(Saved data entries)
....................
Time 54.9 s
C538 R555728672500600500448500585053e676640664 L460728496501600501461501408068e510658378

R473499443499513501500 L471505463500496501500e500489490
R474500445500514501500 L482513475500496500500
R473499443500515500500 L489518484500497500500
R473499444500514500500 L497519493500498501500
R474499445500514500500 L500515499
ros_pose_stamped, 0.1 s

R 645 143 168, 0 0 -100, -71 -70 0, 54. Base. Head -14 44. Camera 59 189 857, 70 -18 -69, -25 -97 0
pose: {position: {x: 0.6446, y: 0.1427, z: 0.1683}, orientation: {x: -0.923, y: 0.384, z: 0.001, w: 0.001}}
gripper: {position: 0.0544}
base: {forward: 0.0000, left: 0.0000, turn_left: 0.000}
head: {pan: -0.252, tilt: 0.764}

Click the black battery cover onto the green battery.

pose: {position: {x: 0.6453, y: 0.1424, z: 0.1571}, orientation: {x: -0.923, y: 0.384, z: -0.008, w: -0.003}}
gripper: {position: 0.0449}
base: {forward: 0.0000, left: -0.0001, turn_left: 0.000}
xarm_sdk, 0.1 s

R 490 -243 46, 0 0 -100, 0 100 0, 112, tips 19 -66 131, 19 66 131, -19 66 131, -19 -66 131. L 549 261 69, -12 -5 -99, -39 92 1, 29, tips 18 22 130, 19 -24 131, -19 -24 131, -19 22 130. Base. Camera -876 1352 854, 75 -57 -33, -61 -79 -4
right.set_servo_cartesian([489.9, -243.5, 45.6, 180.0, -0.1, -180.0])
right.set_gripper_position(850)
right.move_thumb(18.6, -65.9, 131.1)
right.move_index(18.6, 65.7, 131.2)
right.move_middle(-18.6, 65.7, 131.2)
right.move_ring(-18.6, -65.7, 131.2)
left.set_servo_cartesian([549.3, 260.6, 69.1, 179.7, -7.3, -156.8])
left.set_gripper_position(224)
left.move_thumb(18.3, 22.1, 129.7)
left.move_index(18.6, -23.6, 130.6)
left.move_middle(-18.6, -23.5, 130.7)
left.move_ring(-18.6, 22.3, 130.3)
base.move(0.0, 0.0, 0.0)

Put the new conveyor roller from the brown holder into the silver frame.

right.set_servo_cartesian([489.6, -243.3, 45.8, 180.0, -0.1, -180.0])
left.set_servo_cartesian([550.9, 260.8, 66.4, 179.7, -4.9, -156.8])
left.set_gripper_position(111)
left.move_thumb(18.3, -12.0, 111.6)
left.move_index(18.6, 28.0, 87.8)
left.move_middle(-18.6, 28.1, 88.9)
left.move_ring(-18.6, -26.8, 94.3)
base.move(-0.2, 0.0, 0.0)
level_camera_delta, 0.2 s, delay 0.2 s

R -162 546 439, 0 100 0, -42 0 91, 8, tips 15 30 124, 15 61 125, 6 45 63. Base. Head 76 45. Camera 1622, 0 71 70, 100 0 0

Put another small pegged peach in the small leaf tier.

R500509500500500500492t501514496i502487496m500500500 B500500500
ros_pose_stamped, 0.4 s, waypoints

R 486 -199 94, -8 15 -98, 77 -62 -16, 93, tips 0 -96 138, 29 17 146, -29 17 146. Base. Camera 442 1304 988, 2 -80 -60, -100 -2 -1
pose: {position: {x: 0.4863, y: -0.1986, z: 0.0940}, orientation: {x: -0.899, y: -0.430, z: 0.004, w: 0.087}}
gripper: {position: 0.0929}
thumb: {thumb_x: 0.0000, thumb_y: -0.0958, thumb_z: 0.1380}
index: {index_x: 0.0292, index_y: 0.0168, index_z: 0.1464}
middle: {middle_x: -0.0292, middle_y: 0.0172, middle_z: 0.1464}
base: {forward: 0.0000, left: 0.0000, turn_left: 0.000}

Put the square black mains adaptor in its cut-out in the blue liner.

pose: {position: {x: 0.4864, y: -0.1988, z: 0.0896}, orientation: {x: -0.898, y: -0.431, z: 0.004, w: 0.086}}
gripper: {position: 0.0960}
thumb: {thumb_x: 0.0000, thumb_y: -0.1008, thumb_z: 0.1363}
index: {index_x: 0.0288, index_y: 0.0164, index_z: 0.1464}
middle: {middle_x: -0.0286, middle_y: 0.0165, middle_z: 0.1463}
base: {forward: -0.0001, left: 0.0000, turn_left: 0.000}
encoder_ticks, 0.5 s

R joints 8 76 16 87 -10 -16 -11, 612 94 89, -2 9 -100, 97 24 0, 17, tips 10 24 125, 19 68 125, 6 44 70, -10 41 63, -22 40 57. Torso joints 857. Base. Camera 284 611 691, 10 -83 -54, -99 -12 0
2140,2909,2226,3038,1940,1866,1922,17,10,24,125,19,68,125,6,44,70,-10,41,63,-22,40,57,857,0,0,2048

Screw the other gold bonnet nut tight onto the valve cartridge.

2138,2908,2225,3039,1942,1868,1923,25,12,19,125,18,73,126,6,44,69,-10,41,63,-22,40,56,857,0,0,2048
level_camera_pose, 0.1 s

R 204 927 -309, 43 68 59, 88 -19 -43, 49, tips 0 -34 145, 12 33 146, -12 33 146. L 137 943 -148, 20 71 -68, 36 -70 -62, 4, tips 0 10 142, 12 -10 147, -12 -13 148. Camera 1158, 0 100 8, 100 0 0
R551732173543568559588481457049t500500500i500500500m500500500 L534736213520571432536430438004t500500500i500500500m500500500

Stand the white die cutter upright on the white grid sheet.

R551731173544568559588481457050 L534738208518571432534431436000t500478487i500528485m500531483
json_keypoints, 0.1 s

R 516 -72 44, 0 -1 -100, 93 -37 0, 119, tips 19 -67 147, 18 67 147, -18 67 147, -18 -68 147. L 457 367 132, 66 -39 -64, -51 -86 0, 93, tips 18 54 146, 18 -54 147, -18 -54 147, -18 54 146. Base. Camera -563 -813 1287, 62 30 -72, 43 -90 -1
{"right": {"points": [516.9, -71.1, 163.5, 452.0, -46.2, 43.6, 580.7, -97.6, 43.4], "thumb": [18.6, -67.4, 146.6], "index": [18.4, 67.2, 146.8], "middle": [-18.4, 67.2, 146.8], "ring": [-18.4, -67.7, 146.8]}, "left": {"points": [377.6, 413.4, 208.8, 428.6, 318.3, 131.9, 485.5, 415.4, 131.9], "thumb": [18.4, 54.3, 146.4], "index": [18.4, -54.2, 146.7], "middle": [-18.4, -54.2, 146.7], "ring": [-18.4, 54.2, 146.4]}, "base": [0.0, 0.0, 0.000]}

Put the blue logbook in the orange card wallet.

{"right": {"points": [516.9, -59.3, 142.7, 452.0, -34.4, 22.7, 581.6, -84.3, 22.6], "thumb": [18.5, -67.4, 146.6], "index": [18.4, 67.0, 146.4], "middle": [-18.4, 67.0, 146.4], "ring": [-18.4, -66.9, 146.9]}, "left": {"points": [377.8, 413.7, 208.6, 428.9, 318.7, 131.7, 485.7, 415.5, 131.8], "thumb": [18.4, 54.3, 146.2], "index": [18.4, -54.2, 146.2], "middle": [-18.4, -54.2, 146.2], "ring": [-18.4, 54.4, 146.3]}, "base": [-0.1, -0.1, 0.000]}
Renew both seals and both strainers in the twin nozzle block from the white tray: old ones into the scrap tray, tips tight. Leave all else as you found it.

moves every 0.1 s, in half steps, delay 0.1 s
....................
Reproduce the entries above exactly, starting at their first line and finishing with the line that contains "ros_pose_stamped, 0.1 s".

Time 54.9 s
C538 R555728672500600500448500585053e676640664 L460728496501600501461501408068e510658378

R473499443499513501500 L471505463500496501500e500489490
R474500445500514501500 L482513475500496500500
R473499443500515500500 L489518484500497500500
R473499444500514500500 L497519493500498501500
R474499445500514500500 L500515499
ros_pose_stamped, 0.1 s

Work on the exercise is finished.